Get Rid of Bank Accounts You Never Use – Most of us keep 3 to 4 bank accounts, but we usually use only one on a day-to-day basis. Identify the bank account you can’t live without and close all other bank accounts. Better yet, if you need to keep a chequing and a savings account, keep it with the same bank and it will be like keeping one bank account without dealing with two banks.

Keep Credit Cards To A Minimum – There is no reason to keep 5 to 10 credit cards you never use. Keep only 2-3 credit cards and maintain these cards at zero balances by paying the amounts you charge in full every month.

Automate All Your Bill Payments – Arrange all your monthly bills such as electricity, water, telephone, Internet, mortgage, etc. to come out of your bank account or credit card automatically every month so you don’t need to spend time paying these bills again. Better yet, if you have a reward credit card, use it to pay your bills and collect reward points.

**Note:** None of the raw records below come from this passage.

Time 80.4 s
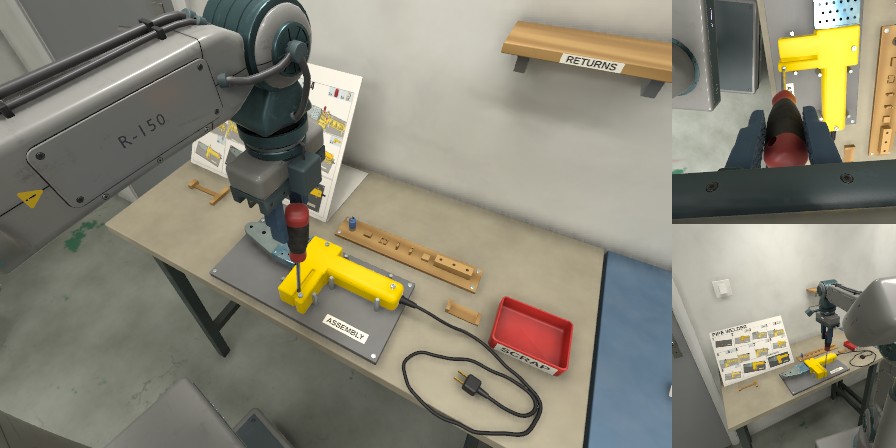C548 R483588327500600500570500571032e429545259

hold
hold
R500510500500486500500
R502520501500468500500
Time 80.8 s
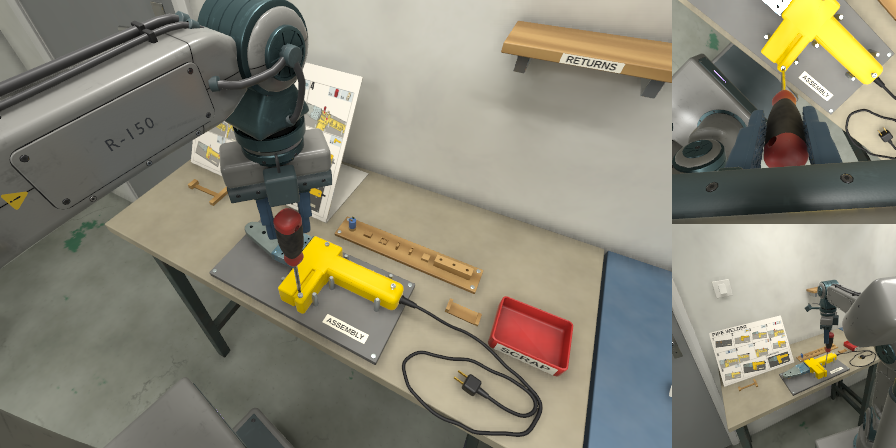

Keep Investments Minimal – Holding 20 stocks, 15 mutual funds, and numerous other investment products in your portfolio makes life complicated. The time and hassle you will go through to maintain all these investment products are not worth it, and having limitless products will not make you rich. Read reputable financial sites regularly to get ideas on how to make your financial life simpler and a better one.
 
Get Rid of Debts – Get rid of all your bad debts and keep only good debts. Bad debts are those which are costing money and making no money for you such as credit card debts, car loan debts, vacation loan debts, etc. Good debts are those which are giving you more returns after subtracting interest payments such as investment loans, mortgage, education loans, etc.

These are only some, but not all of the tips that can get you on your way to financial minimalism. There are so many other steps you can take to become a financial minimalist. The art is to find out which steps work for you and apply them one-by-one to live a clutter and stress free rich life.